さらに、式場の見積書には入らない可能性がある交通費、宿泊費、二次会、謝礼、外部商品の送料なども加えて初めて、結婚式全体の予算が見えてきます。
当社は2007年の開業以来、300件以上の結婚式の引き出物案件に対応してきました。
その中では、招待人数の変更によって引き出物数量が変わったり、席次表や名簿が確定してから数量を調整したり、式場への持込料を確認して商品を決めたりすることがあります。
そうした制作経験から特におすすめしたいのが、「式場の見積書」と「結婚式全体の予算表」を別に作ることです。
式場の見積書には式場へ支払う費用を、結婚式全体の予算表には交通費、宿泊費、外部で用意する引き出物、DIY用品、二次会なども入れます。
これだけでも「式場見積額は予算内なのに、最終的には予算オーバーした」という状況を防ぎやすくなります。
そして、見積書を見るときは総額だけではなく、中身まで確認してください。
- 「一式」は何人分・何点分なのか
- 無料対象の衣装を本当に選べるのか
- 料理を希望するランクへ変更したらいくらになるのか
- ゲストが1人増減するといくら変わるのか
- 写真データや映像は見積もりに含まれているか
- 引き出物の持込料はいくらか
- 持込料以外に紙袋代や送料は必要か
- サービス料はどの商品にかかるのか
複数会場を比べるときも、単純に「A会場250万円、B会場270万円」と比較してはいけません。
招待人数、料理、飲み物、衣装、写真、装花、引き出物など、できるだけ同じ条件にそろえてから比較してください。
また、可能であればキャンペーンを適用する前の通常見積もりを出してもらうと、会場そのものの価格と、キャンペーンによる値引き額を分けて考えやすくなります。

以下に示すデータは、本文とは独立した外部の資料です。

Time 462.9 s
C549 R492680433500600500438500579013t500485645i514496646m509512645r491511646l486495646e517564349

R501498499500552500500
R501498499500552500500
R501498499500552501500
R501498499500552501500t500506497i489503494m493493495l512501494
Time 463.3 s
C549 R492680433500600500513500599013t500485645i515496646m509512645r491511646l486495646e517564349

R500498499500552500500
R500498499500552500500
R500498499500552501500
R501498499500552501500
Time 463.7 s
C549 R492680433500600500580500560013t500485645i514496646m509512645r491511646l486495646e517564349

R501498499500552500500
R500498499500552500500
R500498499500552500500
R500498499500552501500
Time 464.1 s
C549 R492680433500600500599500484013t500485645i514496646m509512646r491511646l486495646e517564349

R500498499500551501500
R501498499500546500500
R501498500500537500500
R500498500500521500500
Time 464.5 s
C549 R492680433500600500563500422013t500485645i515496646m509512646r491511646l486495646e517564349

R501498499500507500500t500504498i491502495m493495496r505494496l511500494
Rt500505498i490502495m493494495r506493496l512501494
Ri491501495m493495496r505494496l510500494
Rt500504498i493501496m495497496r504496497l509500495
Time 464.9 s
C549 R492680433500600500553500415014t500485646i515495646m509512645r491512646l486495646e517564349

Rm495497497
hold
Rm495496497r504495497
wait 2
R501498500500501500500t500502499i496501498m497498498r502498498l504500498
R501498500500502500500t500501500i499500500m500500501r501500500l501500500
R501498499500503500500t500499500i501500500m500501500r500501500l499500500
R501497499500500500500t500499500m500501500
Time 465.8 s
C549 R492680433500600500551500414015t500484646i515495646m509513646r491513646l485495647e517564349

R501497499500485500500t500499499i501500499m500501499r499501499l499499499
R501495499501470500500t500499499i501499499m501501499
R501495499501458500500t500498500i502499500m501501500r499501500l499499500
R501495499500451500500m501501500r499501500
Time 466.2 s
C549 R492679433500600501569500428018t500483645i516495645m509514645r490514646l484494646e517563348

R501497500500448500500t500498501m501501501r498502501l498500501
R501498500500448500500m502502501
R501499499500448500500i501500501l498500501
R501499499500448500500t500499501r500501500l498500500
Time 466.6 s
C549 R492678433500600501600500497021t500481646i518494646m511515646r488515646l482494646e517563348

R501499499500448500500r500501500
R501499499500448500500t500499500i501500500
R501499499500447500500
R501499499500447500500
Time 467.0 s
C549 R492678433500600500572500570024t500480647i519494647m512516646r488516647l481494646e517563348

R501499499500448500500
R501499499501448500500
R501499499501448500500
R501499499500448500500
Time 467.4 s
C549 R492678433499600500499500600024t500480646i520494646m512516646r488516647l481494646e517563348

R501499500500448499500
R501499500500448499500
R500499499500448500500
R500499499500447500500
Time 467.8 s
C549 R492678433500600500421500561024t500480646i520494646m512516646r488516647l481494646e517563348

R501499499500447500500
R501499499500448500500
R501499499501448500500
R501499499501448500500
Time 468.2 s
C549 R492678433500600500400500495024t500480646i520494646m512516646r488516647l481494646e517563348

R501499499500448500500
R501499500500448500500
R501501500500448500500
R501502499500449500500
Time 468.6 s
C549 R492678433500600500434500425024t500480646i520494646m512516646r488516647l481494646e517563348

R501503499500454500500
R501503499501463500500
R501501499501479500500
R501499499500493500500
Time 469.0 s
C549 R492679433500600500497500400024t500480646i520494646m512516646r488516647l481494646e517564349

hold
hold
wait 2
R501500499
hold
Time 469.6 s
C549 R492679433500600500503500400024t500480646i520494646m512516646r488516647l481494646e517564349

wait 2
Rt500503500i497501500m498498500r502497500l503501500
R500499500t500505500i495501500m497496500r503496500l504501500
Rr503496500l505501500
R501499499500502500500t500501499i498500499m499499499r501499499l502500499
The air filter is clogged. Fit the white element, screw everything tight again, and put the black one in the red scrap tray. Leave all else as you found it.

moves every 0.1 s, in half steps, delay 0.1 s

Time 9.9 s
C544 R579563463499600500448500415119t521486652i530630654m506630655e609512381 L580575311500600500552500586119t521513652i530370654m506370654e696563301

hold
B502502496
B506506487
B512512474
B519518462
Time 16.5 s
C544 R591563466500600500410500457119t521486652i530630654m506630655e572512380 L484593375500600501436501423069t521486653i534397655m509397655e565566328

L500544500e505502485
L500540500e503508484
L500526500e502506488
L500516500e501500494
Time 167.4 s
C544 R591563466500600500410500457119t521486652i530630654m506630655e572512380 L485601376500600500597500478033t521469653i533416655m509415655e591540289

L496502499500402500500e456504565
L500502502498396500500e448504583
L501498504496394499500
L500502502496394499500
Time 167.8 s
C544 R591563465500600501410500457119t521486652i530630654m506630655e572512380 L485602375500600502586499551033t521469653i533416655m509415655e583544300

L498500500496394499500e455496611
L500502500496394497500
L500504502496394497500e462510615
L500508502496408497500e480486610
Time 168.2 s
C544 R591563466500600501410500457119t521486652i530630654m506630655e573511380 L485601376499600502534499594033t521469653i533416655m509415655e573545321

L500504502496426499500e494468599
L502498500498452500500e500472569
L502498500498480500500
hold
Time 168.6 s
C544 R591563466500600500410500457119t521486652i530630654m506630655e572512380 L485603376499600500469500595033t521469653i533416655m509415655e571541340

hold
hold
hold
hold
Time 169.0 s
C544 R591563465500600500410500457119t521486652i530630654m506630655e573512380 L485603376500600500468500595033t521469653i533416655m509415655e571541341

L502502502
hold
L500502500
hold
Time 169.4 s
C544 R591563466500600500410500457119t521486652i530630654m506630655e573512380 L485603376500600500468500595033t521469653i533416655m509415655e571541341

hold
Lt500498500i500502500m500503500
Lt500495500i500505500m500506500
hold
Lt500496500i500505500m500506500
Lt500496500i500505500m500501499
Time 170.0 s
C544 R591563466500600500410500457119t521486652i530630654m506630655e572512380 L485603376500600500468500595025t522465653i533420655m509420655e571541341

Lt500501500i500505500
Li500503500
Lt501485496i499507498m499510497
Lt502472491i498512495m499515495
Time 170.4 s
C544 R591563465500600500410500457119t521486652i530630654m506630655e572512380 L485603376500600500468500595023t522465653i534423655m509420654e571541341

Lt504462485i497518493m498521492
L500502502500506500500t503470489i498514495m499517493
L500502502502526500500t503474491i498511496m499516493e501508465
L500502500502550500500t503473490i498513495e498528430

引き出物などを外部から持ち込む場合は、さらに実務面の確認が必要です。
当社の制作経験上、「持ち込みできます」という確認だけでは十分とはいえません。
納品日、受取場所、誰が検品するのか、誰が各席へ配置するのかまで確認し、可能であればメールや書面で残しておくと、式直前のトラブルを防ぎやすくなります。
そして、ご祝儀を利用して自己負担0円を目指す場合は、「総額」と「支払時期」の両方を確認してください。
仮にご祝儀と援助を合わせれば最終的な自己負担が0円になったとしても、式場への支払いが挙式前なら、その時点では資金を準備する必要があります。
0円キャンペーンを利用すること自体が悪いわけではありません。
自分たちがもともと希望していた挙式や衣装などが無料対象になれば、結婚式費用を抑える非常に有効な方法になる可能性があります。
大切なのは、「無料だからこの結婚式場にする」のではなく、「無料特典を利用した結果、自分たちが希望する結婚式を無理のない予算で実現できるからこの会場を選ぶ」という順番で判断することです。
最後に、契約前には次の7点をもう一度確認してください。
- 何が無料になるのか
- キャンペーン適用前と適用後はいくらなのか
- 希望をすべて入れた最終見積額はいくらなのか
- 人数変更で金額がどう変わるのか
- 見積書以外に必要になる費用はないか
- キャンセル・延期条件はどうなっているか
- 最終支払日と支払い方法はどうなっているか
この7点まで確認できれば、「0円」という広告表現だけに左右されることなく、自分たちにとって本当にメリットのある結婚式かを判断しやすくなります。
「0円で結婚式ができるか」ではなく、「自分たちの希望する結婚式を、最終的にいくらの自己負担で実現できるか」。
この視点でキャンペーンと見積書を確認してください。それが、結婚式0円キャンペーンを上手に活用し、後悔しないための最も分かりやすい判断基準です。